DEIVEEGARAJA has asked for the wisdom of the Perl Monks concerning the following question:

Replies are listed 'Best First'.
Re: Convert PDF file into HTML file by chrestomanci (Priest) on Dec 22, 2010 at 11:53 UTC
It will never be easy to convert PDF to HTML, because PDF can contain a lot more than HTML can, while at the same time PDF has a lot less structure. HTML files usually have a linear structure that can easily be parsed. There are lots of tools to rendering them on screen or a paper printout. Converting HTML to PDF is easy, you just 'print' them to a PDF file. There are plenty of tools to do that. PDF files are not designed to have structure, they are more like a printout in electronic form. You can think of them more as postscript that is designed to be viewable on screen as well as on paper. PDF does not contain blocks of text in order with formatting, just lines of text in particular fonts. It is up to the human who reads those lines to decide what is a heading, collum or foot note. Any tool to convert PDF to html, (word, plan text, etc) has to use heuristics to guess structure from this unstructured text on a page. Those tools tend to be expensive, proprietary, and inexact, especially when faced with unusual layout such as multiple column or embedded images. OCR tools face similar problems for the same reasons. Having said that, if your input PDF files are simple, you could consider converting them to SVG (A form of XML), using pdf2svg, (part of the inkscape toolset), and then converting that XML to HTML using standard CPAN modules, and your own heuristics.	[reply]
Re^2: Convert PDF file into HTML file by elef (Friar) on Dec 22, 2010 at 12:23 UTC
Well said. This probably won't be any use, but here it goes anyway: pdftotext (part of the xpdf pdf viewer) can programmatically convert pdf to "formatted" txt. All it takes is `system (\"pdftotext -layout -enc UTF-8 \"$infile\" \"$outfile\"")` It approximates the original layout by inserting spaces in the txt. As you need HTML, you're probably better off with pdf2svg, this is just a note in case pdf2svg fails or whatever.	[reply] [d/l]
Re^2: Convert PDF file into HTML file by ajguitarmaniac (Sexton) on Dec 22, 2010 at 12:44 UTC
Hi chrestomanci, I do not have a solution to the topic under discussion but have another question for you since you seem to possess sound knowledge on the intricate structure of the PDF file.
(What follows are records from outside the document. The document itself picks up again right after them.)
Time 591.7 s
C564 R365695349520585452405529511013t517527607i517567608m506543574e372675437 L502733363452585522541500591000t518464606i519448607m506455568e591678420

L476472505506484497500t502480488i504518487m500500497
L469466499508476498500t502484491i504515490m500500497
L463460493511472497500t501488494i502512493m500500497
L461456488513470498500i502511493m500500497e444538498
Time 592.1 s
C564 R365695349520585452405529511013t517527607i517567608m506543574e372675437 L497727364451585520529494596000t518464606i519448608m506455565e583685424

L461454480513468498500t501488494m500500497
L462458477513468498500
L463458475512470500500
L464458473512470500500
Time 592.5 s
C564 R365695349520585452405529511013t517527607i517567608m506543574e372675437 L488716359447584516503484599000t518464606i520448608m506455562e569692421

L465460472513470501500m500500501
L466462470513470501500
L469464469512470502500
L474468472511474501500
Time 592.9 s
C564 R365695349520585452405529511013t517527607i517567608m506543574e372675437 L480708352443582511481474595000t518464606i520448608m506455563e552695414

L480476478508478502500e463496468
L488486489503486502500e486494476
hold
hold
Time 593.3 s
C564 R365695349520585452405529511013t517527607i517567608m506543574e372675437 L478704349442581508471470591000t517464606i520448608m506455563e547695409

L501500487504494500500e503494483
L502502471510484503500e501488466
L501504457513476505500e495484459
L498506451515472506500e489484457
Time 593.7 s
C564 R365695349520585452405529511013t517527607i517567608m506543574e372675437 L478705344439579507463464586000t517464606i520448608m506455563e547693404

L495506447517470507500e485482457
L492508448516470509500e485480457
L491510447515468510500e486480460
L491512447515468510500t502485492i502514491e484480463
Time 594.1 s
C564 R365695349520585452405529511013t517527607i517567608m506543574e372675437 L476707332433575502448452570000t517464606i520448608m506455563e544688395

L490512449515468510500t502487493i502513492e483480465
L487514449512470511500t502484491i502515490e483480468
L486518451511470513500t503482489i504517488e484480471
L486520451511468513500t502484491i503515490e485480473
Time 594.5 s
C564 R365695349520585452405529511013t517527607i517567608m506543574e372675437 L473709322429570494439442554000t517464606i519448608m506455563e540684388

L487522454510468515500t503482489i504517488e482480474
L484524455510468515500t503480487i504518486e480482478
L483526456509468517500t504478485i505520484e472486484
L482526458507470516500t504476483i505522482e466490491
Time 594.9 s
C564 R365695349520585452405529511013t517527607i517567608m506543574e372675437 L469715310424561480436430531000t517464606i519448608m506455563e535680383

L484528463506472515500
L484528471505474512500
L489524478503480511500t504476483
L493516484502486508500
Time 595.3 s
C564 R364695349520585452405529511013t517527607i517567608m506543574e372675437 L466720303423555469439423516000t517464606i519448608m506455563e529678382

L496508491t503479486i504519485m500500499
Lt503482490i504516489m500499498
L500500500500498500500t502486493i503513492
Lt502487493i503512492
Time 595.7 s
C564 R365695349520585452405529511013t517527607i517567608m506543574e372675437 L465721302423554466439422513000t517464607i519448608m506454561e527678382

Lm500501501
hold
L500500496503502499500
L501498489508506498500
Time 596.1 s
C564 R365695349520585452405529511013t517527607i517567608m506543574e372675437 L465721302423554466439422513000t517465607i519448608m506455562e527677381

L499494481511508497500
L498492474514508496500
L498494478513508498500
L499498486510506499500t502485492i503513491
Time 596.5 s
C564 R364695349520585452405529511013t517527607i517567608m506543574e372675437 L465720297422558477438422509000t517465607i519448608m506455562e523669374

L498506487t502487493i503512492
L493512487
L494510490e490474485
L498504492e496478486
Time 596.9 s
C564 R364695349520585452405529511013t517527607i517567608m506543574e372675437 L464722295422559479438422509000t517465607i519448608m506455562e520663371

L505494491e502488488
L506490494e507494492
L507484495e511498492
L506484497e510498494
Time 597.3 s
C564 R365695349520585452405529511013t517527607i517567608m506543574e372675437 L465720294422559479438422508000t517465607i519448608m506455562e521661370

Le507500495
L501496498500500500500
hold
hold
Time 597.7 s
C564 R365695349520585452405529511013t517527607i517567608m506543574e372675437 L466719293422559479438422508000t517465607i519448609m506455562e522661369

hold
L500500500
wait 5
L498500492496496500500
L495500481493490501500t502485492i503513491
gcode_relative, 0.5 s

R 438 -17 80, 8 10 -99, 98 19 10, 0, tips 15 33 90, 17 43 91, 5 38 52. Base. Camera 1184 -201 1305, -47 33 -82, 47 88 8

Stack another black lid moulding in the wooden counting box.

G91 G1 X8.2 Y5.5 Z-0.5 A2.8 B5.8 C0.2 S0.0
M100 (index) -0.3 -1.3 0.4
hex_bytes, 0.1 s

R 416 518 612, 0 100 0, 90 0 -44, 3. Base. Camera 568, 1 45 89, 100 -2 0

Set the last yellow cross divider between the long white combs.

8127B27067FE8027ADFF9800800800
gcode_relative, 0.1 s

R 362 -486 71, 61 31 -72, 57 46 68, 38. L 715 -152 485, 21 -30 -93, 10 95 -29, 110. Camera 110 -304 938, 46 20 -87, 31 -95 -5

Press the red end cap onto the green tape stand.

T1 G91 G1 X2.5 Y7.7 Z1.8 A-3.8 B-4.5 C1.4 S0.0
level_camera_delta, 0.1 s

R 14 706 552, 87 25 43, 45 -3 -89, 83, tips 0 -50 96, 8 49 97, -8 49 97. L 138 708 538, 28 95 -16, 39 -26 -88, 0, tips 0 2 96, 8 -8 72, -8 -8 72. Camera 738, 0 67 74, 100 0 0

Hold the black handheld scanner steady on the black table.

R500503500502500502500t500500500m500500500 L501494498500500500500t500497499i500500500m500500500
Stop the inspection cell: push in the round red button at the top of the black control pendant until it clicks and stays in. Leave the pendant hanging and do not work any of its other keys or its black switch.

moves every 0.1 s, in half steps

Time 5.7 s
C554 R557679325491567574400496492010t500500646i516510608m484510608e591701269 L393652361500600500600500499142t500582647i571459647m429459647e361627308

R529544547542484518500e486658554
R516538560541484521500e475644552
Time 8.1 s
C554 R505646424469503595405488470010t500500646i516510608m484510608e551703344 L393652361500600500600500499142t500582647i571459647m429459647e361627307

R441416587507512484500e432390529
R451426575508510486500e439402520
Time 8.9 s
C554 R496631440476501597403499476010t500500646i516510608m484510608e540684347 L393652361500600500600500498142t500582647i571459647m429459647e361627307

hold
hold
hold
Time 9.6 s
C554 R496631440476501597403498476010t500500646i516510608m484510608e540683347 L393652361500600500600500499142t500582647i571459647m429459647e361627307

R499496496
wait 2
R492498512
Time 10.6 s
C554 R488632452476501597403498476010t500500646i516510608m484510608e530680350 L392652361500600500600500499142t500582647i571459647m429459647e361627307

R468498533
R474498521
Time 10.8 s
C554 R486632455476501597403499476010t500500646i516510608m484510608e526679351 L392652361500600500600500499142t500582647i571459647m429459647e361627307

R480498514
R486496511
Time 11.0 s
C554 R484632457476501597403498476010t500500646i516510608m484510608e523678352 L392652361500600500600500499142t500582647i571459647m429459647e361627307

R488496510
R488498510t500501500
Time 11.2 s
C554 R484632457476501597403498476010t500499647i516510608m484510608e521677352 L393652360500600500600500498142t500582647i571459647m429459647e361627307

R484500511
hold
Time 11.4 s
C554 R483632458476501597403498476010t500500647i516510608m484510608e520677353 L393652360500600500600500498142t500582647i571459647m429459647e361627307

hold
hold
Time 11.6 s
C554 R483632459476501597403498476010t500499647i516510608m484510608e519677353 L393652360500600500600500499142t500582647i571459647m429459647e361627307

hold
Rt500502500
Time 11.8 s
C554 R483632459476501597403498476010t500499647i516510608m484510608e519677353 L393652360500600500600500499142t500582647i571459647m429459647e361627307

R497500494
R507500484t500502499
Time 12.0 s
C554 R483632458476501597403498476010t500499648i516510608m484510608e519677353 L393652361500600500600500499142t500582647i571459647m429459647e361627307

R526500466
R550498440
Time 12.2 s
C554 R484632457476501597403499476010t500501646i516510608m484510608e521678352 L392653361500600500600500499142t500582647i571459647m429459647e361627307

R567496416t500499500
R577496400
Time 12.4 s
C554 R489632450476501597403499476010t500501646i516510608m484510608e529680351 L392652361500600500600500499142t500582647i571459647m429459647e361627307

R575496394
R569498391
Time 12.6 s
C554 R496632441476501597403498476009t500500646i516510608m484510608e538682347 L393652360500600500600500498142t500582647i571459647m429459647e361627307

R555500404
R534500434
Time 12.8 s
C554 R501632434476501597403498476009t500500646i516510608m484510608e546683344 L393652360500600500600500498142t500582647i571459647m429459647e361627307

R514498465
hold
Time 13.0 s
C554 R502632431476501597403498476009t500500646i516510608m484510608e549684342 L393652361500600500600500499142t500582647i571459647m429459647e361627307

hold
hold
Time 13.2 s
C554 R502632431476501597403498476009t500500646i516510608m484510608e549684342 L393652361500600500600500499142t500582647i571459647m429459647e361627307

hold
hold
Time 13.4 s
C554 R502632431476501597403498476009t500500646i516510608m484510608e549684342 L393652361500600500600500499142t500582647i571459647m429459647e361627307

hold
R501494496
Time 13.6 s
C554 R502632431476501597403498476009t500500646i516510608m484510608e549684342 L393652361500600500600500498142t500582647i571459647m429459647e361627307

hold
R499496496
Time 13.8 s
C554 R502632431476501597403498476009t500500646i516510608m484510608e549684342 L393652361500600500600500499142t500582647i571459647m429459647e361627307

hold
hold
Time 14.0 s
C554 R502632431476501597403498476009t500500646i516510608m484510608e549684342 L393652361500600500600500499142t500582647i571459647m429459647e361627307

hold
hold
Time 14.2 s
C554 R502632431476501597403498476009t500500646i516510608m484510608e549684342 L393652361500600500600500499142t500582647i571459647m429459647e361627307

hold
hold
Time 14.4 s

Anyways, the moment I saw this question, call it reflex, I googled the same, found a bunch of search results, websites that claim to convert PDF files to any desired format (including HTML). But websites claim that they can convert 'online PDFs" to HTML. Now is there a difference between the regular PDF file and these 'online PDFs'? Pardon me if my question is extremely silly but I really wanted to know this because there are a number of sites that I bumped into that claim can do the coversion under this discussion. Thanks.	[reply]
Re^3: Convert PDF file into HTML file by chrestomanci (Priest) on Dec 22, 2010 at 13:14 UTC
I did not think I was much of an expert on the internals of PDF. I had the insight to think of PDF as similar to postscript, and from that explained why perfect conversion is not possible. Online PDF will not be any different to normal PDF, those websites are simply referring to PDF files that are already downloadable on the web, which makes their conversion tools simpler. I had a look at a few online converters, and they mostly appear to be demos for paid apps that convert to other formats. You can't download a free executable to do the convertion on your own computer, you have to use the online tool, and see their ads. I also suspect that if you tried writing a script to use those online tools for bulk conversion, you would quickly find something preventing you such as a CAPTCHA, or a robots exclusion policy. In any case as I said before, the conversion will never be perfect. For an example of how far from perfect a PDF to HTML conversion can be, just click on "view as html" when google finds PDF files in a web search.	[reply]
Re^4: Convert PDF file into HTML file by Anonymous Monk on Feb 09, 2011 at 09:37 UTC
Re^2: Convert PDF file into HTML file by bart (Canon) on Feb 08, 2011 at 12:10 UTC
Oh, yeah, part of the fun of working with text from PDF is that, in order to nicely position the text on the page as for kerning (putting letters closer together to fill visual gaps between them) or justification (making spaces wider so the right side lines up to the margin), the PDF writer software may have cut up the text in small substrings and placed each on the page individually. It's up to you to puzzle the pieces back together again. Very rarely the text in PDF comes as one chunk.	[reply]
Re: Convert PDF file into HTML file by ww (Archbishop) on Dec 22, 2010 at 13:28 UTC
There's another possible complication beyond those enumerated in the excellent Re: Convert PDF file into HTML file. Some .pdf are created by scanning text_on_paper ¹. The intermediate is an image, not unlike a .png, .jpg or .bmp. The resultant .pdf contains a picture of the text, not the ASCII or UTF or Kanji characters, per se. And that, TTBOMK, leaves only the OCR option for retrieving the text as text. Update: Addition below, for clarity: ^1. This is typical, for example, of low-cost home "MFC" and "all-in-one" printer-scanner-copiers and of offices with limited, low-level IT knowledge and support and is effected by use of the multi-function copiers now commonly replacing single-purpose Xerograpic copiers.	[reply]
Re: Convert PDF file into HTML file by oko1 (Deacon) on Dec 22, 2010 at 15:06 UTC
As has been pointed out in a number of the excellent replies here, there's no reliable automatic way to do it because the information structures of PDF and HTML are incompatible. However, with a little human interaction and intelligence plugged into the system, it can be made to work (although it's not scalable.) 'pdftotext -layout' will extract the text, and 'pdfimages' will get the images. Once you have those, structuring either (or both) into a reasonable HTML approximation is relatively simple - but does require some thought and a little artistic judgement. In the (narrow, specialized) case where you know that your PDFs are going to be nothing more than plain text, the process could be automated with "pdftotext -layout -htmlmeta file.pdf". This will produce an HTML file with a reasonable header and the content surrounded by 'pre' tags. -- "Language shapes the way we think, and determines what we can think about." -- B. L. Whorf	[reply]
Re: Convert PDF file into HTML file by LanX (Saint) on Dec 22, 2010 at 13:47 UTC
The answer highly depends on the nature of your PDFs and the result you want! There is no simple answer for this general question, because a pure print format and a flowing format are different by nature and (as already mentioned) need heuristics. This post lists some possibilities (especially pdftohtml -xml) and other corresponding discussions: Parsing PDFs by text position? Cheers Rolf	[reply]